Mais comment la lecture d’un texte narratif peut-elle réaliser cette résistance à l’élimination de l’humain, et donc du chrétien? En citant une réflexion de C.S. Lewis, le Pape observe que «la lecture d’un texte littéraire nous met en position de “voir à travers les yeux des autres” en acquérant une largeur de pers-pective qui élargit notre humanité. Elle active en nous le pouvoir empathique de l’imagination qui est un véhicule fondamental pour la capacité d’identification au point de vue, à la condition, aux sentiments des autres, sans laquelle il n’y a pas de solidarité, de partage, de compassion, de miséricorde. En lisant, nous découvrons que ce que nous ressentons n’est pas seulement nôtre mais universel, de sorte que même la personne la plus abandonnée ne se sent pas seule».

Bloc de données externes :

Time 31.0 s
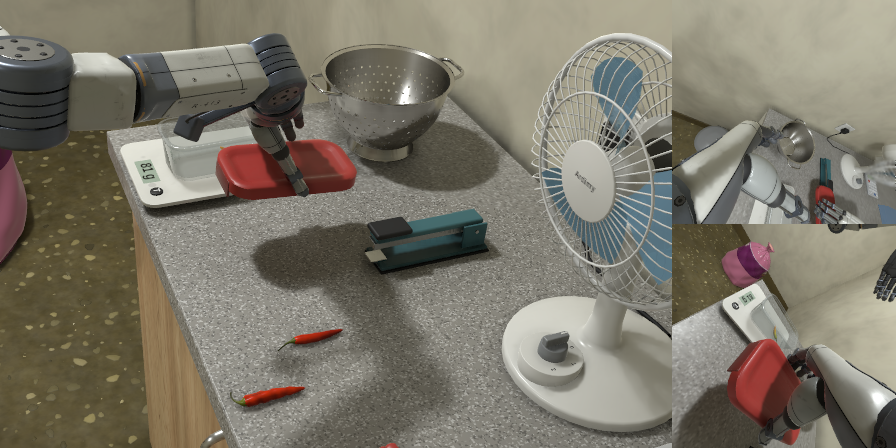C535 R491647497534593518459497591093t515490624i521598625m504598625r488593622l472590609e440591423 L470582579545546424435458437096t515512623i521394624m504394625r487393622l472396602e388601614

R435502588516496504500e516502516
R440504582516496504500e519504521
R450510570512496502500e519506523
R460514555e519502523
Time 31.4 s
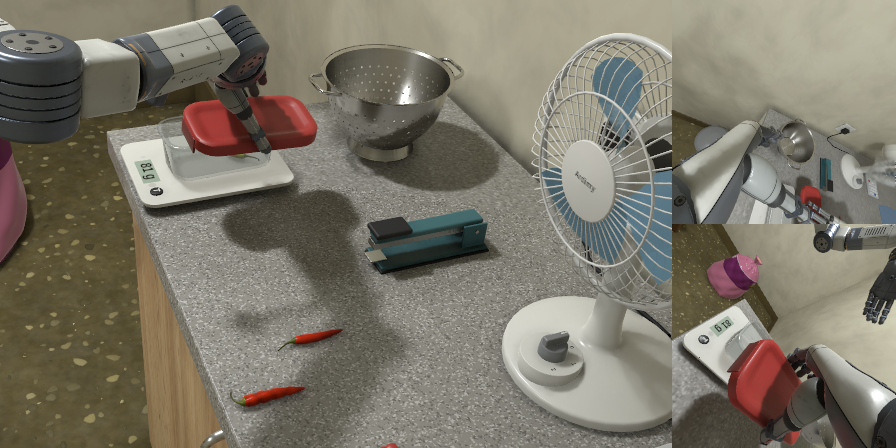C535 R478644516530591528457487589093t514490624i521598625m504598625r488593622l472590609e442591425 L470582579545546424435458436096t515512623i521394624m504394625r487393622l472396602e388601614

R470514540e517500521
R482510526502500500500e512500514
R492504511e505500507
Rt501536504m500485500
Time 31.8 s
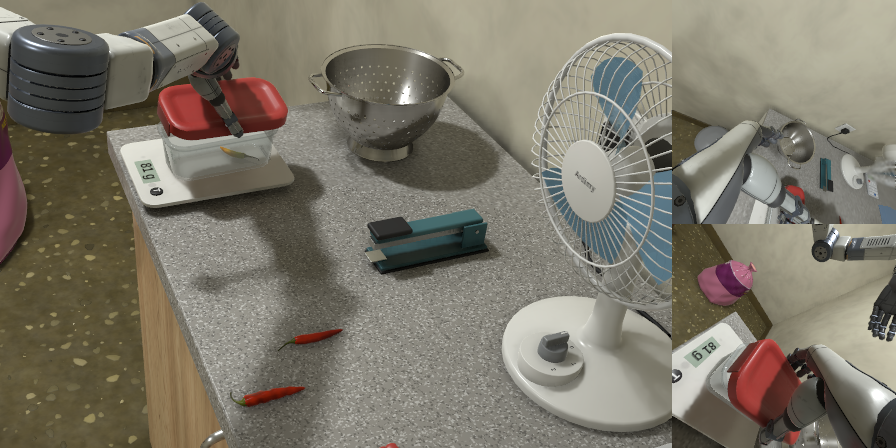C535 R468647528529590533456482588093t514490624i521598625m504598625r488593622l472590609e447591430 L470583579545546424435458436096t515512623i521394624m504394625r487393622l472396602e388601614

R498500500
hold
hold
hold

Exercice de sensibilité, de miséricorde, de discernement qui ne conduit pas à des jugements sommaires et «stylisés», la lecture affine et humanise avant tout le regard sur la réalité, du monde et des hommes, en brisant «les idoles des langages autoréférentiels faussement autosuffisants, statiquement conventionnels, qui risquent parfois de polluer même notre discours ecclésial en emprisonnant la liberté de la Parole». Encore une fois, c’est une question de regard, d’éducation du regard qui est le grand bénéfice de la littérature; le Pape conclut: «Le regard de la littérature forme le lecteur au décentrement, au sens de la limite, au renoncement à la domination cognitive et critique sur l’expérience, lui apprenant une pauvreté qui est source d’une extraordinaire richesse. En reconnaissant l’inutilité et peut-être même l’impossibilité de réduire le mystère du monde et de l’être humain à une polarité antinomique vrai/faux, ou juste/injuste, le lecteur accepte le devoir de juger non pas comme un instrument de domination mais comme un élan vers une écoute incessante et comme une disponibilité à s’impliquer dans cette extraordinaire richesse de l’histoire due à la présence de l’Esprit qui se donne aussi comme Grâce: c’est-à-dire comme un événement imprévisible et incompréhensible qui ne dépend pas de l’action humaine, mais qui redéfinit l’humain comme espérance de salut».